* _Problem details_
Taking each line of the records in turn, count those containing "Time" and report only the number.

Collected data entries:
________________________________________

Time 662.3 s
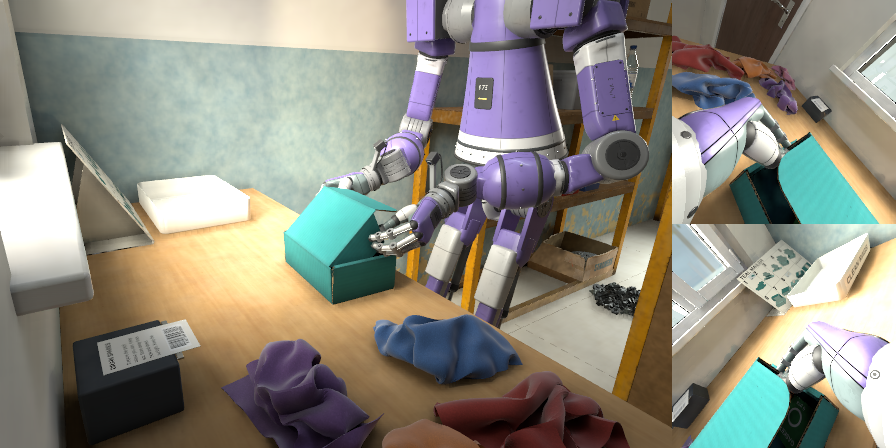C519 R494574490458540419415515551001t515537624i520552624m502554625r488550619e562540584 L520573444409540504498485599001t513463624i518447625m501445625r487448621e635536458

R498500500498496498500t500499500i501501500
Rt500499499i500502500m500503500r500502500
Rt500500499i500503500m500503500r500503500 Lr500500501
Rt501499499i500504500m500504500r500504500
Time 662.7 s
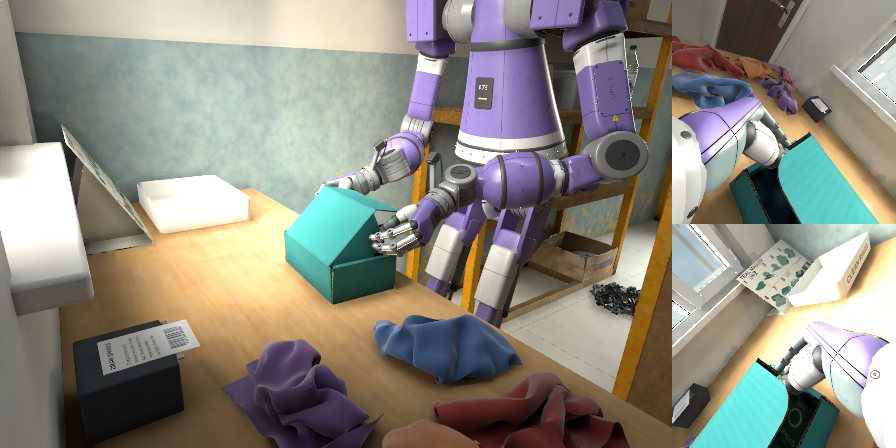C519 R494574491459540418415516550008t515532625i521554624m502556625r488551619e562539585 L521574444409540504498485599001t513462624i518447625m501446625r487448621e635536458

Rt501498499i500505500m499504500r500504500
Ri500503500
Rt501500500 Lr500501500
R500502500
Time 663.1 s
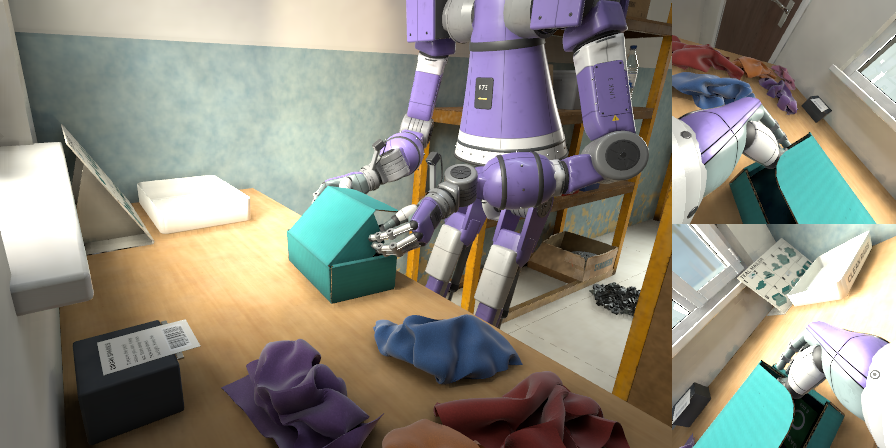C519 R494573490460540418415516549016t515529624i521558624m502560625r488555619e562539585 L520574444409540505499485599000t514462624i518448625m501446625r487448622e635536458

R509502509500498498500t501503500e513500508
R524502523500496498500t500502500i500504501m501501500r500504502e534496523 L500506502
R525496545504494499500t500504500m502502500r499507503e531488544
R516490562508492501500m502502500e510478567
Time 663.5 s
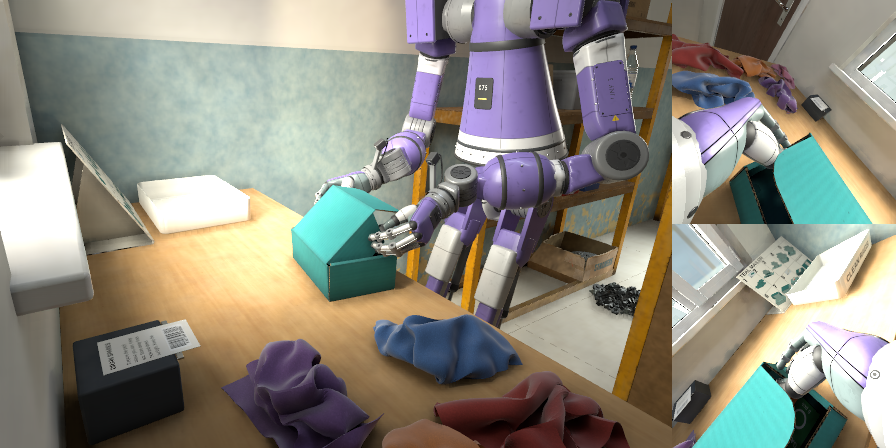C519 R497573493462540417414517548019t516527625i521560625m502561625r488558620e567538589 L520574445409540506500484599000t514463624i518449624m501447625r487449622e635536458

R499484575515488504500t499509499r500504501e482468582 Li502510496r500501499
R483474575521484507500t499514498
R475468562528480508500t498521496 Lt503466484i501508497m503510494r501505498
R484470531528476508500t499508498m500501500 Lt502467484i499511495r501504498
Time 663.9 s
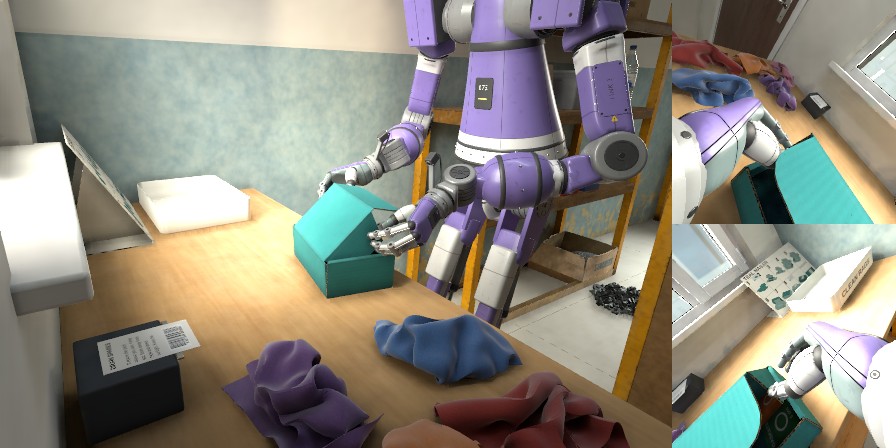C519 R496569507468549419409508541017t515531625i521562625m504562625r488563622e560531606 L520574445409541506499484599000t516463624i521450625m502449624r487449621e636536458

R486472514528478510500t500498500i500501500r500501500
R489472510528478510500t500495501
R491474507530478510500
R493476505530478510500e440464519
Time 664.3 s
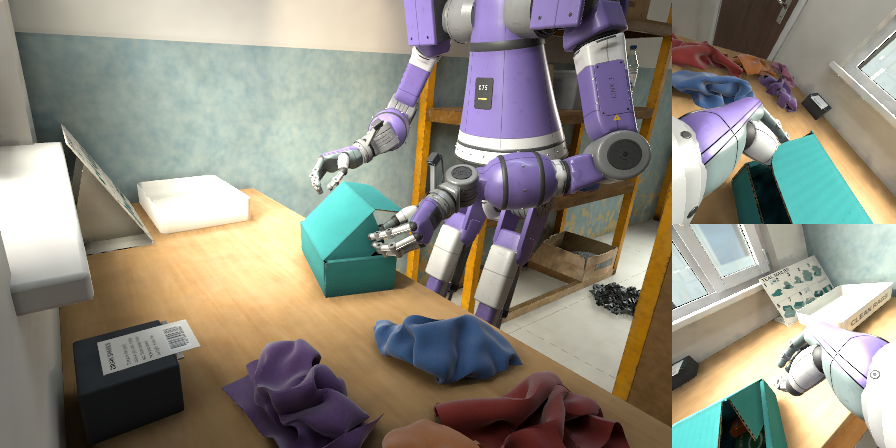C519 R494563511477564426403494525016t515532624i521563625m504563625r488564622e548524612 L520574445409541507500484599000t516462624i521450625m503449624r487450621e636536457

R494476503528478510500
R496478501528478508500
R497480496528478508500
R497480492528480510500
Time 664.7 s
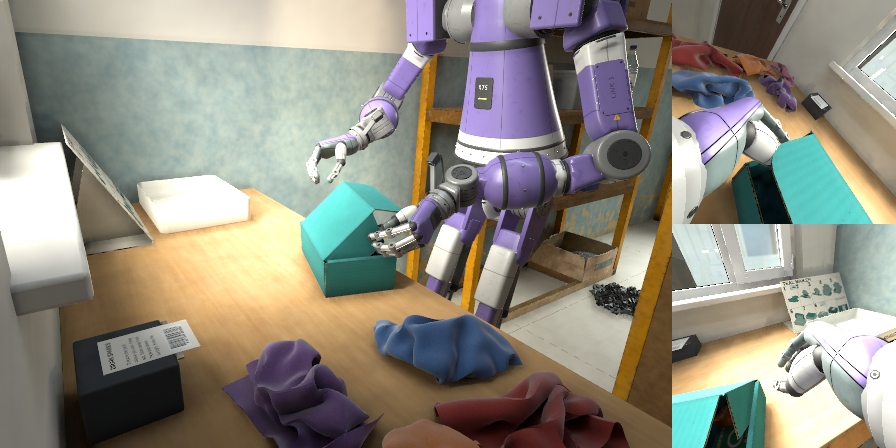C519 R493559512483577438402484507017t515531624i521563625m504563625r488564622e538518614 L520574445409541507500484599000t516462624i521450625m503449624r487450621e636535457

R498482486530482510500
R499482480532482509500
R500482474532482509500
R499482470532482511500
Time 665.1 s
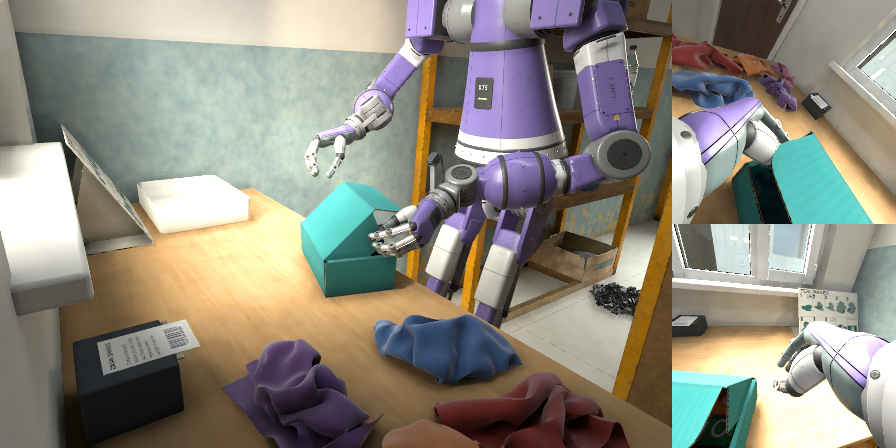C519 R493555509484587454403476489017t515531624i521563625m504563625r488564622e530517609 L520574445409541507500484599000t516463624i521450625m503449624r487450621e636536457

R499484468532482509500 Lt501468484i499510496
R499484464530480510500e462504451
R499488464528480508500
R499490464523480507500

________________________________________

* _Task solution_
8